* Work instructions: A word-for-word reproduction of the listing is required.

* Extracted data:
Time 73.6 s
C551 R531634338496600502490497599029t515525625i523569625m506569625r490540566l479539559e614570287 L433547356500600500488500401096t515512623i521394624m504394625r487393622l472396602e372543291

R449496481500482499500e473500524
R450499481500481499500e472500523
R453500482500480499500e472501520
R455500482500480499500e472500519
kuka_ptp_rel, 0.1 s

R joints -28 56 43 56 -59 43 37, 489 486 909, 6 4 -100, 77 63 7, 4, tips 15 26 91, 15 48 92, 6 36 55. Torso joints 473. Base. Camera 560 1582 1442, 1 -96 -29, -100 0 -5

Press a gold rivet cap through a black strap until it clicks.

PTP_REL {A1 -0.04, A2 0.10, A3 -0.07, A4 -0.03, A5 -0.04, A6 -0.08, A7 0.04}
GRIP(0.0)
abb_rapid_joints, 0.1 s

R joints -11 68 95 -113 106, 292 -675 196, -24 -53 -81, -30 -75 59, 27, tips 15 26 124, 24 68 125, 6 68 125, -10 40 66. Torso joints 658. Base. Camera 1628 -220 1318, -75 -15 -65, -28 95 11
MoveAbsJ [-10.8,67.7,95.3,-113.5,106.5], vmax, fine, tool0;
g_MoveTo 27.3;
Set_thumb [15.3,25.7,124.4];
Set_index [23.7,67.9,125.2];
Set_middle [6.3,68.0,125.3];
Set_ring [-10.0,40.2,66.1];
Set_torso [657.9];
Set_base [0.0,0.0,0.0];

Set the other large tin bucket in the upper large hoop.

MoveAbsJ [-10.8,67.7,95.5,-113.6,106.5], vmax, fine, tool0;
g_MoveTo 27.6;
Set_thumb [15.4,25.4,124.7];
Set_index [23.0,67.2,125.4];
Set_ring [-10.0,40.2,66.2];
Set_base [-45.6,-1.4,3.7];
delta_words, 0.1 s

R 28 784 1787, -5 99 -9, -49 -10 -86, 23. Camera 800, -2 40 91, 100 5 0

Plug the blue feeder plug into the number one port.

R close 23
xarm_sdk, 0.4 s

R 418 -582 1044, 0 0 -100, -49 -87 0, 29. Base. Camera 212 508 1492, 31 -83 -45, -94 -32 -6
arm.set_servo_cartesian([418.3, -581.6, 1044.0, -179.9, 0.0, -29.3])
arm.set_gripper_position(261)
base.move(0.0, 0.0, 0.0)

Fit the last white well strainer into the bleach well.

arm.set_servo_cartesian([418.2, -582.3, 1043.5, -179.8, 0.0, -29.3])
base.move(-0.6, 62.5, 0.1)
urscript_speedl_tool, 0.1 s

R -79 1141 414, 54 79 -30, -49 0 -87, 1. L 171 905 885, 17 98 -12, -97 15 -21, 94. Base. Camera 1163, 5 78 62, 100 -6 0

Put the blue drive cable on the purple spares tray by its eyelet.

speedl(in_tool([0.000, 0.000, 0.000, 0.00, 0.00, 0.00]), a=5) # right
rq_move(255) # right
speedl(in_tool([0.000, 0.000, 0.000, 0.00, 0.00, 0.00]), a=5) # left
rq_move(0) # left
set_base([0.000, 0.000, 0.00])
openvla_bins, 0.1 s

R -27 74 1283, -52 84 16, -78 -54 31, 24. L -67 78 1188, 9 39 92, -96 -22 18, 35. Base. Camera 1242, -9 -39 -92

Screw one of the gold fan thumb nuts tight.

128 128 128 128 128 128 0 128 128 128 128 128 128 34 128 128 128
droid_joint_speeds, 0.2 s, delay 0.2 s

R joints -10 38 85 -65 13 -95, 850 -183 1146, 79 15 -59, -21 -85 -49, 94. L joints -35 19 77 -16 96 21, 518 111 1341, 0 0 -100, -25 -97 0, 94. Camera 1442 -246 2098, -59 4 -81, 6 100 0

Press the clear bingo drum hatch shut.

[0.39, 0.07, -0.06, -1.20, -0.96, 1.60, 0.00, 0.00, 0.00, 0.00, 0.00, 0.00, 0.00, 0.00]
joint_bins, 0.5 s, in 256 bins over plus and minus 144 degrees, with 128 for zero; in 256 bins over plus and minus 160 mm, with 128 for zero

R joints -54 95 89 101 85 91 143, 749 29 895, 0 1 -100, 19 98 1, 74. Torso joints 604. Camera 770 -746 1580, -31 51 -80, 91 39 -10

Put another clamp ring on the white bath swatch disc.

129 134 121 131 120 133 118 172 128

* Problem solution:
Time 73.6 s
C551 R531634338496600502490497599029t515525625i523569625m506569625r490540566l479539559e614570287 L433547356500600500488500401096t515512623i521394624m504394625r487393622l472396602e372543291

R449496481500482499500e473500524
R450499481500481499500e472500523
R453500482500480499500e472501520
R455500482500480499500e472500519
kuka_ptp_rel, 0.1 s

R joints -28 56 43 56 -59 43 37, 489 486 909, 6 4 -100, 77 63 7, 4, tips 15 26 91, 15 48 92, 6 36 55. Torso joints 473. Base. Camera 560 1582 1442, 1 -96 -29, -100 0 -5

Press a gold rivet cap through a black strap until it clicks.

PTP_REL {A1 -0.04, A2 0.10, A3 -0.07, A4 -0.03, A5 -0.04, A6 -0.08, A7 0.04}
GRIP(0.0)
abb_rapid_joints, 0.1 s

R joints -11 68 95 -113 106, 292 -675 196, -24 -53 -81, -30 -75 59, 27, tips 15 26 124, 24 68 125, 6 68 125, -10 40 66. Torso joints 658. Base. Camera 1628 -220 1318, -75 -15 -65, -28 95 11
MoveAbsJ [-10.8,67.7,95.3,-113.5,106.5], vmax, fine, tool0;
g_MoveTo 27.3;
Set_thumb [15.3,25.7,124.4];
Set_index [23.7,67.9,125.2];
Set_middle [6.3,68.0,125.3];
Set_ring [-10.0,40.2,66.1];
Set_torso [657.9];
Set_base [0.0,0.0,0.0];

Set the other large tin bucket in the upper large hoop.

MoveAbsJ [-10.8,67.7,95.5,-113.6,106.5], vmax, fine, tool0;
g_MoveTo 27.6;
Set_thumb [15.4,25.4,124.7];
Set_index [23.0,67.2,125.4];
Set_ring [-10.0,40.2,66.2];
Set_base [-45.6,-1.4,3.7];
delta_words, 0.1 s

R 28 784 1787, -5 99 -9, -49 -10 -86, 23. Camera 800, -2 40 91, 100 5 0

Plug the blue feeder plug into the number one port.

R close 23
xarm_sdk, 0.4 s

R 418 -582 1044, 0 0 -100, -49 -87 0, 29. Base. Camera 212 508 1492, 31 -83 -45, -94 -32 -6
arm.set_servo_cartesian([418.3, -581.6, 1044.0, -179.9, 0.0, -29.3])
arm.set_gripper_position(261)
base.move(0.0, 0.0, 0.0)

Fit the last white well strainer into the bleach well.

arm.set_servo_cartesian([418.2, -582.3, 1043.5, -179.8, 0.0, -29.3])
base.move(-0.6, 62.5, 0.1)
urscript_speedl_tool, 0.1 s

R -79 1141 414, 54 79 -30, -49 0 -87, 1. L 171 905 885, 17 98 -12, -97 15 -21, 94. Base. Camera 1163, 5 78 62, 100 -6 0

Put the blue drive cable on the purple spares tray by its eyelet.

speedl(in_tool([0.000, 0.000, 0.000, 0.00, 0.00, 0.00]), a=5) # right
rq_move(255) # right
speedl(in_tool([0.000, 0.000, 0.000, 0.00, 0.00, 0.00]), a=5) # left
rq_move(0) # left
set_base([0.000, 0.000, 0.00])
openvla_bins, 0.1 s

R -27 74 1283, -52 84 16, -78 -54 31, 24. L -67 78 1188, 9 39 92, -96 -22 18, 35. Base. Camera 1242, -9 -39 -92

Screw one of the gold fan thumb nuts tight.

128 128 128 128 128 128 0 128 128 128 128 128 128 34 128 128 128
droid_joint_speeds, 0.2 s, delay 0.2 s

R joints -10 38 85 -65 13 -95, 850 -183 1146, 79 15 -59, -21 -85 -49, 94. L joints -35 19 77 -16 96 21, 518 111 1341, 0 0 -100, -25 -97 0, 94. Camera 1442 -246 2098, -59 4 -81, 6 100 0

Press the clear bingo drum hatch shut.

[0.39, 0.07, -0.06, -1.20, -0.96, 1.60, 0.00, 0.00, 0.00, 0.00, 0.00, 0.00, 0.00, 0.00]
joint_bins, 0.5 s, in 256 bins over plus and minus 144 degrees, with 128 for zero; in 256 bins over plus and minus 160 mm, with 128 for zero

R joints -54 95 89 101 85 91 143, 749 29 895, 0 1 -100, 19 98 1, 74. Torso joints 604. Camera 770 -746 1580, -31 51 -80, 91 39 -10

Put another clamp ring on the white bath swatch disc.

129 134 121 131 120 133 118 172 128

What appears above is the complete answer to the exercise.